Professor do Departamento de Ciências Florestais da Esalq-USP
Op-CP-24
A água é elemento fundamental nos processos da biosfera, e sua disponibilidade natural delimita regiões onde é ou não é possível obter a desejada produtividade florestal. Essa condição básica constitui imposição natural climática que o planejamento do empreendimento florestal deve respeitar, a ponto de comprometer sua sustentabilidade econômica.
A disponibilidade natural da água é o resultado do balanço hídrico climático entre a precipitação e a evapotranspiração potencial. Ou seja, não basta se basear apenas na precipitação anual para definir se a região tem ou não tem água suficiente. Quando a precipitação anual é maior do que a evapotranspiração potencial, ocorre excedente hídrico, que abastece o lençol freático e alimenta a vazão dos riachos.
Condições de evapotranspiração potencial maior do que a precipitação definem regiões secas, onde normalmente só há água superficial quando chove. O Nordeste semiárido, nesse sentido, já é bastante conhecido por todos, mas há também outras regiões do País onde esse balanço é crítico.
E há também regiões onde, em média, ocorre algum excedente hídrico, mas, em geral, muito pequeno e também variável de ano para ano. Tentar encontrar alternativas para a expansão florestal nessas regiões, mesmo com a ajuda da engenharia genética, carrega alto risco, não apenas do ponto de vista do sucesso do empreendimento, mas principalmente ambiental.
É imprescindível, portanto, que a análise do regime hídrico constitua aspecto fundamental no planejamento das novas fronteiras da expansão de florestas plantadas no País, a fim de evitar que os benefícios econômicos dessa expansão não sejam suplantados pelos custos ambientais.
Do ponto de vista hidrológico, os inúmeros resultados experimentais obtidos com plantações florestais no mundo todo, inclusive no Brasil, mostram, primeiro, que plantações florestais com espécies de rápido crescimento demandam muita água. Porém, mais importante, eles mostram, também, que esse consumo, embora alto, se mantém dentro das disponibilidades naturais de água, ou seja, não se trata de processo descontrolado e inerentemente impactante.
E a análise conjunta desses inúmeros resultados mostra, também, que a ocorrência de impactos hidrológicos vai depender essencialmente da análise prévia das condições naturais de disponibilidade de água. Assim, em regiões onde o excedente hídrico é normalmente pequeno, que resulta em deflúvio médio anual menor do que 10% da precipitação anual, então é bem possível que as plantações florestais vão usar todo esse pequeno excedente hídrico, na escala de microbacias.
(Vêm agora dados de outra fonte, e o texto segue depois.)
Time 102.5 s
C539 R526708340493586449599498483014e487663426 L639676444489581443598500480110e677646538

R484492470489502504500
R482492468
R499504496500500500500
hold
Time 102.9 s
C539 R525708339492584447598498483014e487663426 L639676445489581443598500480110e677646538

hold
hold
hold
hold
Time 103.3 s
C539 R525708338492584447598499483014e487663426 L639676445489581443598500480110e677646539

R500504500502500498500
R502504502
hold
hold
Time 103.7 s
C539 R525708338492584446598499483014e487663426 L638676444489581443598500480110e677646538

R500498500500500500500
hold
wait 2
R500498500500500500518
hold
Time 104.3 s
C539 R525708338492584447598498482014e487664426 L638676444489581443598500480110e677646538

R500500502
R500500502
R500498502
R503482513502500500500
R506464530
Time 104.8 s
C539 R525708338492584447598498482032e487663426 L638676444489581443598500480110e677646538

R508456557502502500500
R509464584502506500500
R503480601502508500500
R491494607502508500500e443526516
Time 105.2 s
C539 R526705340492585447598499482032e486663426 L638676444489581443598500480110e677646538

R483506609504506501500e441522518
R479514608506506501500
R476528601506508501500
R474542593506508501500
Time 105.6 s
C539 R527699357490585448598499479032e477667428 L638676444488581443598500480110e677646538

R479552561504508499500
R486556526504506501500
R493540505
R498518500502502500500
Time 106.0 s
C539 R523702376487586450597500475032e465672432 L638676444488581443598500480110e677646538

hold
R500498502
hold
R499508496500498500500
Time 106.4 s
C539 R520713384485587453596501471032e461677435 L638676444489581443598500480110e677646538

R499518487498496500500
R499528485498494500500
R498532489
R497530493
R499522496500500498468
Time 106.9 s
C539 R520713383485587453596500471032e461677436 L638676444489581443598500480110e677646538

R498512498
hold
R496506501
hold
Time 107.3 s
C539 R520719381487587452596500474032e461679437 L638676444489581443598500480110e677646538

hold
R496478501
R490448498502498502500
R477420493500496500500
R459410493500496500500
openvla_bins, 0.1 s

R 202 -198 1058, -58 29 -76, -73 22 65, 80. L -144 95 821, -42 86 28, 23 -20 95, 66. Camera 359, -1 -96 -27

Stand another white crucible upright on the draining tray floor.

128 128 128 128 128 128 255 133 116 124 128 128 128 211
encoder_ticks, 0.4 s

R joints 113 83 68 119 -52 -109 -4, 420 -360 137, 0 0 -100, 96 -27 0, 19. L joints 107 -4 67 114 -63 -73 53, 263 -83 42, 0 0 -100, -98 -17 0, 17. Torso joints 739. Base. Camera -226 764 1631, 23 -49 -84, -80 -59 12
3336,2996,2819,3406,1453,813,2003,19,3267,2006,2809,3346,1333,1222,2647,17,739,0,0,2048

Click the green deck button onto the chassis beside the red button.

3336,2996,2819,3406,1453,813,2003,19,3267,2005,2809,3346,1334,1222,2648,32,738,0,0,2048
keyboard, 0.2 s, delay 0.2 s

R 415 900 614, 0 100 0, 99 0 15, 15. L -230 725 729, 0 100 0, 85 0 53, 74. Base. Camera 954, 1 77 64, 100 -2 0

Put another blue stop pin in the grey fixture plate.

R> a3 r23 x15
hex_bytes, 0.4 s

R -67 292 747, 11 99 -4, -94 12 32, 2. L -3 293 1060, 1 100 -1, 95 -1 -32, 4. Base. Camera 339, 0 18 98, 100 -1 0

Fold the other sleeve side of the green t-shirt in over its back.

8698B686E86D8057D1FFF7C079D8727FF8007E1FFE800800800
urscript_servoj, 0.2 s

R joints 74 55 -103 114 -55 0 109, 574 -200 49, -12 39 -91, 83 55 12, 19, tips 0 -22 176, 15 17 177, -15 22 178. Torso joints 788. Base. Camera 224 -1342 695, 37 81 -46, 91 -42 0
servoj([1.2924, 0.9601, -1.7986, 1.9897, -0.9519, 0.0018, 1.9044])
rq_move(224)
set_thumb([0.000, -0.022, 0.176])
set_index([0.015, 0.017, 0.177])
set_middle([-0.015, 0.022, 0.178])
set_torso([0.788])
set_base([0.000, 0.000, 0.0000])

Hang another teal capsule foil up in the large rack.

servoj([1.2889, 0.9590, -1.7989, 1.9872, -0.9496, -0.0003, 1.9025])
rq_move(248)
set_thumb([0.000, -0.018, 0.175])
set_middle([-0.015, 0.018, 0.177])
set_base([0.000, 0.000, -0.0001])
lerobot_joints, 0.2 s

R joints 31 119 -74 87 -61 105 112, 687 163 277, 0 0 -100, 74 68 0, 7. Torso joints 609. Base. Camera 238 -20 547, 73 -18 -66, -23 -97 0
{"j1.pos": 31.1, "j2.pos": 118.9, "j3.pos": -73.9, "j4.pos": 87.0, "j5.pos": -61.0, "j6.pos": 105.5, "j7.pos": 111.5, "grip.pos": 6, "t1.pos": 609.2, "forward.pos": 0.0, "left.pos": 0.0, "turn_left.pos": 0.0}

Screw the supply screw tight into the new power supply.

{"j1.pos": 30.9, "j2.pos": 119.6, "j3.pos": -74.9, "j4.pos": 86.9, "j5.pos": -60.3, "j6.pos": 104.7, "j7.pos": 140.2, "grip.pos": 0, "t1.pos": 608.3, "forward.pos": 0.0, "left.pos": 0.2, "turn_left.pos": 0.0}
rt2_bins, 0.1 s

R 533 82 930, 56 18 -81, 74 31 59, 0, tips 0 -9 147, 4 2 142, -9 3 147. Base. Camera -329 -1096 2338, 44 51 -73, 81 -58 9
Na linguagem popular, isso corresponde a materializar o mito de que “seca o solo”. Por outro lado, em regiões úmidas, de alto excedente hídrico, onde o deflúvio médio anual é normalmente maior do que 30% da precipitação anual, as plantações florestais apresentam, em geral, alta produtividade, por sua vez correspondente a uma maior evapotranspiração.
Nessas condições, pode ocorrer, também, alguma diminuição no deflúvio na escala de microbacias, mas não o secamento completo do riacho. Evidentemente, no primeiro caso, a eventual diminuição da água superficial pode ser ambientalmente mais perversa do que no segundo.
Essas evidências mostram a importância do planejamento adequado da expansão florestal nas novas fronteiras. Mais do que isso, elas requerem uma mudança de enfoque nas relações entre a silvicultura e a água, no sentido de também se preocupar com a permanência da água superficial, a água azul, que é a água que atende a todas as demais demandas desse precioso líquido, inclusive a demanda ambiental.
Não há nada de errado em fazer plantações florestais, ou na expansão dessas plantações para novas áreas. Não deve também ser motivo de preocupação o fato de que elas precisam de muita água, pois isso é evidência já demonstrada. O que se deve verificar, todavia, é se esse consumo de água para atender à produção florestal está dentro das possibilidades do meio, para garantir a permanência da vazão nos riachos.
Na escala operacional, isso equivale a implementar estratégias hidrossolidárias de manejo, cujo alcance envolve alternativas de espaçamento, rotação, fisiologia das espécies, percentual de ocupação da área da microbacia pelos talhões florestais, proteção das áreas hidrologicamente críticas das microbacias, proteção da superfície do solo, etc. Esse é o grande desafio da sustentabilidade hidrológica do manejo de plantações florestais.